Things didn’t quite turn out that way, but the idea that the homelands of the Western colonial powers represented, as it were, the City, and the colonies the Country, is persuasive, even though some of the world’s most sprawling cities have since emerged in the old colonial periphery. These huge conurbations, often little more than suburban slums spreading out from decayed historic city centers, are consumers at the lowest rungs of the new global economy: pirated DVDs showing Hollywood action films, cheap U.S.-style leisure wear, and a twenty-four-hour din of American pop music or its local spin-offs. To idle youths living in these cultural wastelands, globalization, as the closest manifestation of the Western metropole, can be a source of endless seduction and constant humiliation. To the more highly educated ones, globalization has become a new word for imperialism.
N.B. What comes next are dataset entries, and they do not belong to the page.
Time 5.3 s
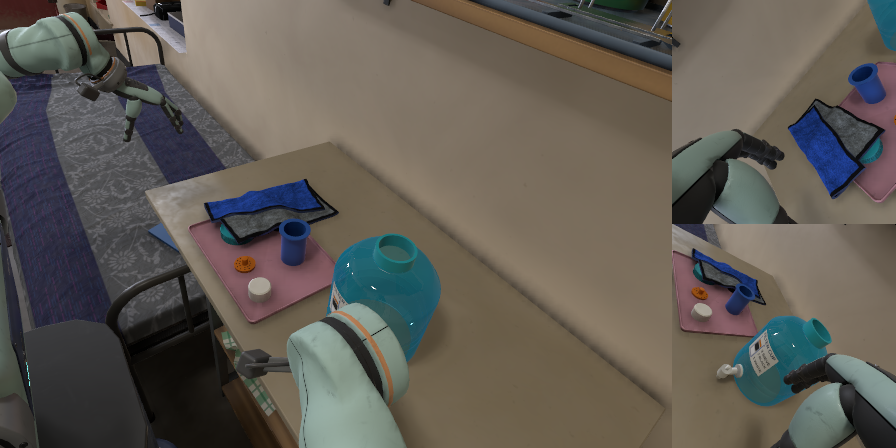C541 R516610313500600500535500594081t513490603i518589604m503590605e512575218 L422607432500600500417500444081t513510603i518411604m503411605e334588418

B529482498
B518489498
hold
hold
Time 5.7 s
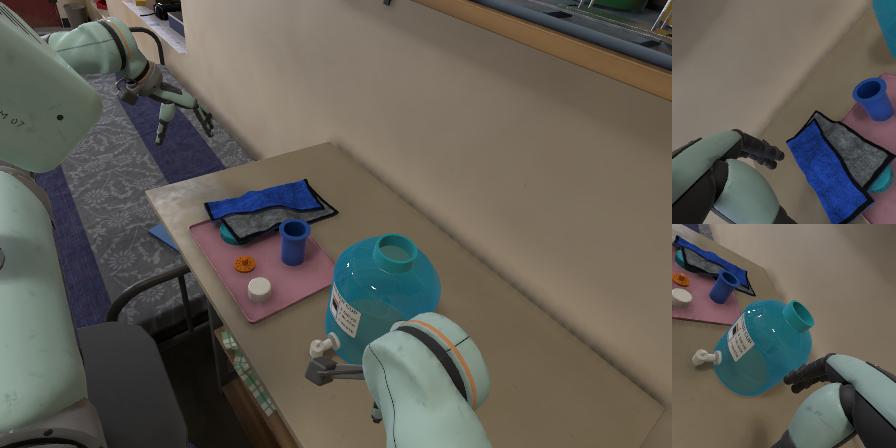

When Europe still had formal empires, the City provided ideas, technical know-how, scientific innovations, administrators, businessmen, engineers, and military officers, while the Country yielded raw materials, cheap labor, and an endless supply of foot soldiers. Each colonial power had a somewhat different idea of its “civilizing mission.” British and Dutch interests were largely commercial, while the French were convinced that the whole world would benefit fr
om French civilization, which they held to be universal. Perhaps because America, like France, was born from a revolution, Americans have been rather more like the French in their missionary zeal than like the Dutch or the British. But these differences aside, all empire builders saw themselves as agents of civilization, as opposed to the backward, superstitious, “semi-barbarian” priests of local culture.
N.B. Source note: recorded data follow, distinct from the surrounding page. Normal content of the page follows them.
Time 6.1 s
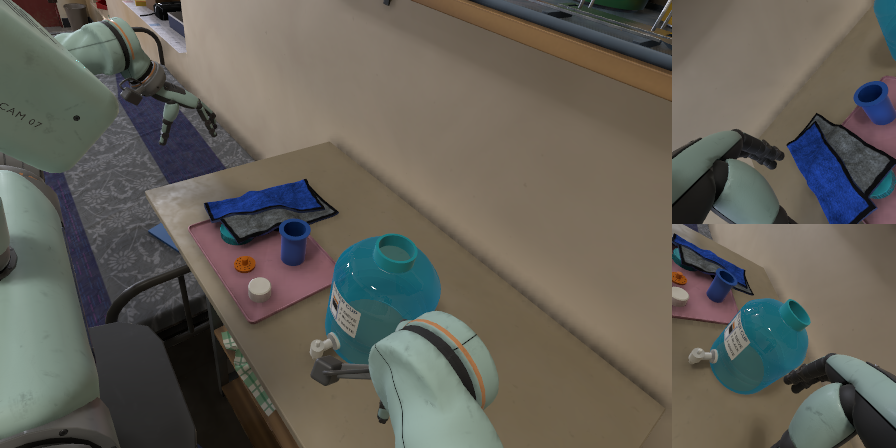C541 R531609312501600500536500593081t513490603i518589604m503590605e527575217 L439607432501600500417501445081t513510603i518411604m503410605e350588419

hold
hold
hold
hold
Opposition to this view came early on. Romantic thinkers in eighteenth- and early-nineteenth-century Germany resisted the imperial designs of France in the cultural sphere, even as Prussian troops fought Napoleon’s army. France, to German Romantics, represented the aggressive, expanding City, driven by its false, rationalist, metropolitan ways. Germany was the countryside of poets, artisans, and peasants. The work of Johann Gottfried von Herder (1744 -1803), for example, shows this juxtaposition clearly. Herder was a keen folklorist who believed that nations were organic communities, which had evolved like trees, rooted in native soil. Languages and cultures contained a spirit, unique to each community. Embedded in these communities, their languages, and the Volksgeist that gave them life were ancient wisdoms and warm human virtues. Unfortunately, however, “the cold European world” was frozen by “philosophy,” meaning French philosophy with its claims to universal reason.
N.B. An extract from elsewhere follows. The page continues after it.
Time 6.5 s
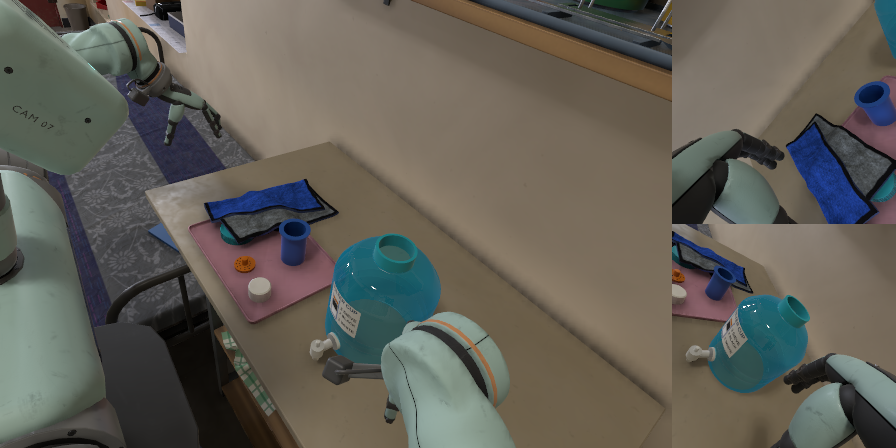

Coupled to this cold philosophy, like a malignant twin, was the ruthless European trading system, which brought death and destruction to warm cultures on three continents. Herder was a typical “Orientalist,” as defined by modern anticolonial critics, in that he projected an exclusive, unchanging view onto the world outside Europe. Not for him the virtues of “hybridity” or “multiculturalism.” He saw most people in the tropical zones as “nature’s children,” who were still blessed with simple, childlike reverence for god-kings and despotic wise men. But he did not say these things to promote the white man’s duty to educate the benighted natives. On the contrary, he was violently opposed to imperialism or indeed any claim to universal wisdom. Compared with cold rational Europe, nature’s children were better off, purer, more authentic. It was an arrogant mistake to think all men should be free, since our supposed freedoms led only to inhumanity and sterile materialism.